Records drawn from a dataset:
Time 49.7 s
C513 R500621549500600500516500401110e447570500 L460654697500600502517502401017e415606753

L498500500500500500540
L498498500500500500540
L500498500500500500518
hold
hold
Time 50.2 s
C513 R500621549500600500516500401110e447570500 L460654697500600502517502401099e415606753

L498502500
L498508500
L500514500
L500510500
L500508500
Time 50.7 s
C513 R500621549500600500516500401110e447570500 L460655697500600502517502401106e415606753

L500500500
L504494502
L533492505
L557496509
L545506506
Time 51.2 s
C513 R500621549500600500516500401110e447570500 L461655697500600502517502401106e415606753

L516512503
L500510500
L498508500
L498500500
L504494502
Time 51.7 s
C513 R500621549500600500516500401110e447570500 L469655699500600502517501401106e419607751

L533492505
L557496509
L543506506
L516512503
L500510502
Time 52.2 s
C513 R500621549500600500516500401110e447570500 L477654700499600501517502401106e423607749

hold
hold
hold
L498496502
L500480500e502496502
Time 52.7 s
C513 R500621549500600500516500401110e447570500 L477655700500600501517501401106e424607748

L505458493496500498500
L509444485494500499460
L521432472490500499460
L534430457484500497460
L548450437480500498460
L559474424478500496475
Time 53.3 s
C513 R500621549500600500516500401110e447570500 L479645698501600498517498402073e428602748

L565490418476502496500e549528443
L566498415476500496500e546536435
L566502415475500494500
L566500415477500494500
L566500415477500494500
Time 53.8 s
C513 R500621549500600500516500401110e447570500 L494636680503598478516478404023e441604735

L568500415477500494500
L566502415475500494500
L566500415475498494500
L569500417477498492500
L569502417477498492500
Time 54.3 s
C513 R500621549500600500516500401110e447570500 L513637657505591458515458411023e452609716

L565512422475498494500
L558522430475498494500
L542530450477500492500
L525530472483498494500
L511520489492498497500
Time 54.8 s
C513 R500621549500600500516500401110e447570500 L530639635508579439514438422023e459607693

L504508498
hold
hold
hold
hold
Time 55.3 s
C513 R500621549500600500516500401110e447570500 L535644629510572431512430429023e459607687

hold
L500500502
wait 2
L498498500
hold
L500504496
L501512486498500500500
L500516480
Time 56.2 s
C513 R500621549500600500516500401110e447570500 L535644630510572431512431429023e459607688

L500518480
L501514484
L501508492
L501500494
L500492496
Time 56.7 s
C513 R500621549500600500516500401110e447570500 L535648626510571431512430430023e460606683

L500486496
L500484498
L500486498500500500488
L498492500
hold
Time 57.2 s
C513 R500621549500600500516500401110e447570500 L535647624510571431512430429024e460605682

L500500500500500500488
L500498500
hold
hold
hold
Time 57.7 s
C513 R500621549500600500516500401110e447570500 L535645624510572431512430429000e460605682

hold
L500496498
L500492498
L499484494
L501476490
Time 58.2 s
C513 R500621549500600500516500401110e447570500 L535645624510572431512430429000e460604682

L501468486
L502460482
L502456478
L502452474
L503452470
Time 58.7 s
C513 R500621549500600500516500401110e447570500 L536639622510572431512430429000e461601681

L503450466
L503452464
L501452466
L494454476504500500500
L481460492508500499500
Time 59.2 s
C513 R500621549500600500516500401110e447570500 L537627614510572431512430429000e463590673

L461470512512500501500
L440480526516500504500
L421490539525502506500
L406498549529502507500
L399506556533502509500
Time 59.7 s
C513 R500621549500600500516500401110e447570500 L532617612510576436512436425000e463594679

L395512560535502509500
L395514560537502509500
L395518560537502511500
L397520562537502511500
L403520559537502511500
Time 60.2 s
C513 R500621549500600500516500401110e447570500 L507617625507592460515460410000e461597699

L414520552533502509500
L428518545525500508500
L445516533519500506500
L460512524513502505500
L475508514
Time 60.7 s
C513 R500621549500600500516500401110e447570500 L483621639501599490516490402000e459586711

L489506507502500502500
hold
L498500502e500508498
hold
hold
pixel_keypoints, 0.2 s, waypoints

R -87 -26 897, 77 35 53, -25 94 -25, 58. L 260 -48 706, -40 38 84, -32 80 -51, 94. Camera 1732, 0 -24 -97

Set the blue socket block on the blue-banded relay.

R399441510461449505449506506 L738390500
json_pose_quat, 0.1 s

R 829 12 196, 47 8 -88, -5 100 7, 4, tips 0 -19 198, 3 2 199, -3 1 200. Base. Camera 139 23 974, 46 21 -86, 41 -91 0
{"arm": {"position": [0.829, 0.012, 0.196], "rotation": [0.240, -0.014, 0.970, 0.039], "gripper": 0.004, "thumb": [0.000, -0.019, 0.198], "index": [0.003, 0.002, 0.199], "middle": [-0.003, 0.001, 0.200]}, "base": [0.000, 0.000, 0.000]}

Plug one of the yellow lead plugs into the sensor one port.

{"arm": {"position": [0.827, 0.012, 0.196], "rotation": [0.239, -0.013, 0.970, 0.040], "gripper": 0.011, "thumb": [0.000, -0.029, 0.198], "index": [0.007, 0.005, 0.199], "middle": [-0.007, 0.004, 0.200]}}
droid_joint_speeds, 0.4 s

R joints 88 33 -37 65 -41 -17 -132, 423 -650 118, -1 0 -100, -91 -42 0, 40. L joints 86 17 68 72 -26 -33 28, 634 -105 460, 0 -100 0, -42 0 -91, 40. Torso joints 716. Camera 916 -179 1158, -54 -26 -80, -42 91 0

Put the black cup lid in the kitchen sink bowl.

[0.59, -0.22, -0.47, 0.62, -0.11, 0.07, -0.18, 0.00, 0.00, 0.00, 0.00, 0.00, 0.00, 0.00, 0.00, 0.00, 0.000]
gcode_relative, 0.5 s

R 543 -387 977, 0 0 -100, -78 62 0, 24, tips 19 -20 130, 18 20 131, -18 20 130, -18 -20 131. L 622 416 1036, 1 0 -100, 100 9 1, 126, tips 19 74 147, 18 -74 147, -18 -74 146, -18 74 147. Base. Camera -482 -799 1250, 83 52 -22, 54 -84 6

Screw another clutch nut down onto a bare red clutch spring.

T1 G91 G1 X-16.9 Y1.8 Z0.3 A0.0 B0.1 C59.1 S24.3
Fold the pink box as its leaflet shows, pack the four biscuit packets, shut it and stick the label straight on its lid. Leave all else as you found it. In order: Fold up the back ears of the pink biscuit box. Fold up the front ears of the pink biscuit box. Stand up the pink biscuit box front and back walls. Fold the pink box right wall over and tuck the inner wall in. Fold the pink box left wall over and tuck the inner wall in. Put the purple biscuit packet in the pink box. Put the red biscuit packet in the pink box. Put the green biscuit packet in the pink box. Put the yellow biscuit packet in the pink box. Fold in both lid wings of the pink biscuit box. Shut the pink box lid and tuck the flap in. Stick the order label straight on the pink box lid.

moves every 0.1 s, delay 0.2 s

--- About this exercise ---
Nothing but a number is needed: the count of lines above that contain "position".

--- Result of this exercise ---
2